SK Hynix, meanwhile, reported revenue of 52.58 trillion won in the first quarter of this year, up 160% sequentially and 298% year-over-year. Operating profit reached 37.61 trillion won, up 196% sequentially and 505% year-over-year, with a corresponding operating profit margin of 72%, setting a new single-quarter record.
At the root, this storage supercycle stems from the combined effects of explosive demand for AI servers and contraction in upstream supply. With the global AI business still expanding, it indicates that the storage price surge has not yet peaked.
Facing this supply chain reality, Chinese smartphone manufacturers are reducing their reliance on Samsung and SK Hynix by increasing cooperation with domestic storage manufacturer (manufacturers) such as Yangtze Memory Technologies and ChangXin Memory Technologies. At the same time, major brands are continuously optimizing their product mix, such as reducing storage configurations in mid-to-low-end models and adjusting pricing for high-end models, to disperse (disperse) upstream cost pressures.

ChangXin Memory Technologies recently unveiled its self-developed LPDDR5X | Source: ChangXin Memory Technologies
In the long run, the smartphone industry will still face a prolonged adjustment period. IDC previously predicted that global smartphone shipments are expected to decline by 13% year-over-year in 2026, decreasing by approximately 160 million units to around 1.1 billion units in total. A supply chain-driven transformation is reshaping the global smartphone industry's competitive landscape.

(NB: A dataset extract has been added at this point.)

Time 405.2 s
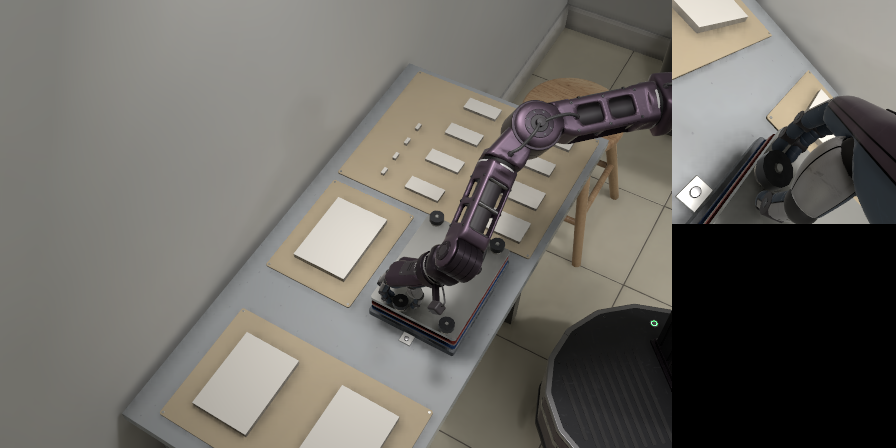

Currently, Apple continues to deepen new product moats during the industry downturn by leveraging its comprehensive advantages in branding, supply chain, and pricing. For Chinese smartphone brands, which have traditionally relied on cost-effectiveness, there is a need to accelerate technological innovation, product differentiation, and supply chain management to find new breakthroughs and offset upstream cost pressures.